Olival Freire Junior, David Bohm: A Life Dedicated to Understanding of the Quantum World, Cham: Springer, 2019, xi + 250 pp., $84.99 (hardcover)

Christian ForstnerFootnote 1

With his scientific biography of David Bohm, the historian of science Olival Freire has published an important piece of work. The biography closes several gaps in the historical research on David Bohm. None of the previous works on Bohm (including my own) goes so deeply into his scientific work, or contextualizes it so fully. Whereas most of the previous works only considers a partial aspect of Bohm’s scientific work or personality, Freire provides a comprehensive picture and analyzes the change of this picture in political, philosophical, and cultural contexts.

Bohm’s life was strongly influenced by the Cold War. The emerging conflict between East and West was already evident during the Second World War. At that time, Bohm was employed at the Radiation Laboratory in Berkeley, investigating the behavior of plasma. He later developed this work further with his doctoral student David Pines. At the Radiation Laboratory, Bohm, together with a group of friends, founded a left-wing union group. Like many such groups, it was subjected to surveillance by the intelligence services, and these intelligence observations emerged after the end of the war, during the McCarthy era, and were used against Bohm. By this time Bohm was already a professor at Princeton. After he refused to testify before the House Un-American Activities Committee, he was charged with contempt of Congress. Princeton University suspended him and did not renew his contract. Bohm emigrated to Brazil in 1951. He subsequently relocated to Israel in 1955 and to Great Britain in 1957.

Physics experienced an upswing in Brazil in the early 1950s. New institutions and positions were created, and numerous international conferences were initiated. Freire describes these developments clearly. During this time, Bohm was focused on developing his interpretation of quantum mechanics with hidden variables and its philosophical interpretation. This led to an intensive cooperation with the French physicist Jean-Pierre Vigier. In Israel, together with his student Yakir Aharonov, he investigated the significance of vector potential in quantum mechanics. After the twentieth Congress of the Communist Party of the Soviet Union, he completely detached himself from Marxism in 1956.

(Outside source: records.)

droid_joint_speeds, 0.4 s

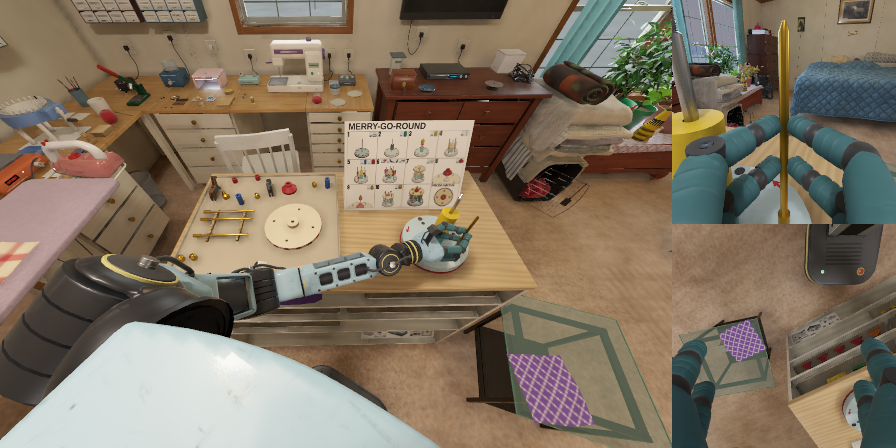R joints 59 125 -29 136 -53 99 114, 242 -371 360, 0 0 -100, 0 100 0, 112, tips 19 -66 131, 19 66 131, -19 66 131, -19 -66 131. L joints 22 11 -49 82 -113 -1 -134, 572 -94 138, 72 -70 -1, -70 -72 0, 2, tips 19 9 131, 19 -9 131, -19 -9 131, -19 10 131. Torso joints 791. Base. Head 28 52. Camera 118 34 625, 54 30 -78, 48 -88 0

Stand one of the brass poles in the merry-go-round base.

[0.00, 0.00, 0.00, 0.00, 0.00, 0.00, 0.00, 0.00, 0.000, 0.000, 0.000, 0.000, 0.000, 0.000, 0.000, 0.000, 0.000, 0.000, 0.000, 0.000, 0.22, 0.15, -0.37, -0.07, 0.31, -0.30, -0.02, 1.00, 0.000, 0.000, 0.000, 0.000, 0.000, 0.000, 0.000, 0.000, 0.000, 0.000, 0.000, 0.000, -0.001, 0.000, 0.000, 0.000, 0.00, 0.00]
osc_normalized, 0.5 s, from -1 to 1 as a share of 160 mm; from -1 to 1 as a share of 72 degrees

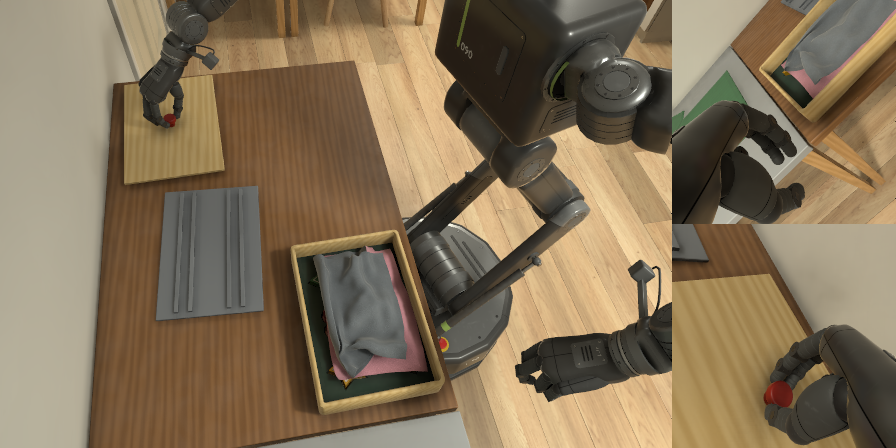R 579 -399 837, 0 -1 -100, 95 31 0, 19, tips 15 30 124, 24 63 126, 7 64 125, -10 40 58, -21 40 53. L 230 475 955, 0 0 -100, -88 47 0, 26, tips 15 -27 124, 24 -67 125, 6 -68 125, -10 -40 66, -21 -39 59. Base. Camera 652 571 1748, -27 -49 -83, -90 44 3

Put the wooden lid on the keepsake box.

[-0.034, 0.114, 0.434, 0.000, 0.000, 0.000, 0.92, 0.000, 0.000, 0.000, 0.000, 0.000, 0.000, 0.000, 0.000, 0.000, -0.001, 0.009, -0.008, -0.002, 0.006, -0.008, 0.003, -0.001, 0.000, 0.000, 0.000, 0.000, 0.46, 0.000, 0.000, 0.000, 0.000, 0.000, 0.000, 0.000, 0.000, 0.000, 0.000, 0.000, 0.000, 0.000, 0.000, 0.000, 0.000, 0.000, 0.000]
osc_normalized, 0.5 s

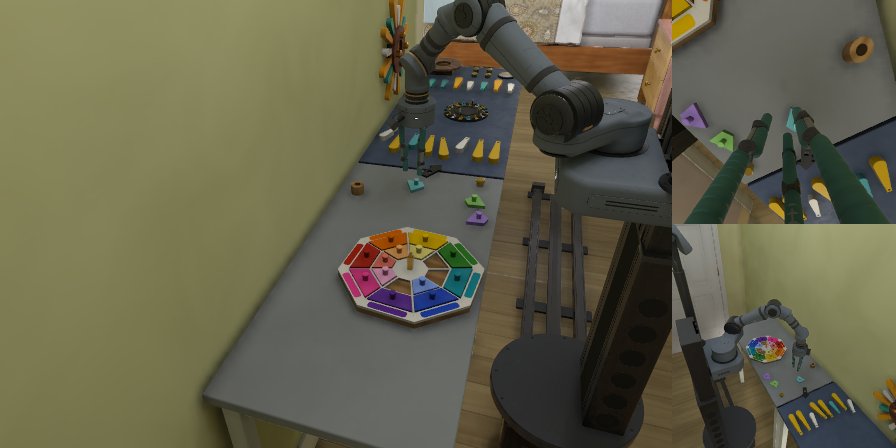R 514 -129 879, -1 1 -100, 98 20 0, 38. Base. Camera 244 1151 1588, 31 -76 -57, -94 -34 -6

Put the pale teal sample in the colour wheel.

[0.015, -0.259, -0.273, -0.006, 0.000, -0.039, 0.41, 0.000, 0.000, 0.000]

By the time he arrived in Great Britain, Bohm had moved away from his work on hidden variables. It was not until the late 1970s that students and doctoral candidates brought the subject back to the table. The visualization of quantum potential with computers played an important role in the reinvigoration of Bohm’s work on hidden variables. Bohm himself regarded his work on quantum mechanics as part of the Implicate Order, which he developed together with his colleague Basil Hiley. Bohm died in London in 1992.

The discontinuities of Bohm’s biography ensured that he did not leave behind a systematic collection of papers. Some of his papers were collected at Birkbeck College in London after his death. In addition, there is an oral history interview at the American Institute of Physics that Maurice Wilkins conducted with Bohm in the mid-1980s. This complicates the work of the historians, and previous work has focused primarily on the periods of Bohm's life for which there is ample material. Freire’s biography now fills the existing gaps. As one of the foremost connoisseurs of the history of quantum mechanics in the post-war period, Freire has found plenty of other material. Freire’s expertise helps to understand Bohm’s scientific work in Brazil, Israel. and the United Kingdom in a broader context. This is also true of Bohm’s textbooks on quantum mechanics and the theory of relativity. The result is a picture of a scientist who by no means worked in isolation, but who developed his thoughts in close exchange with colleagues, co-workers, and also opponents. Freire'’ book is not only enriching those already interested in David Bohm and the history of quantum mechanics. It also shows what a scientific biography can do for the historical understanding of physics. The book is highly recommended.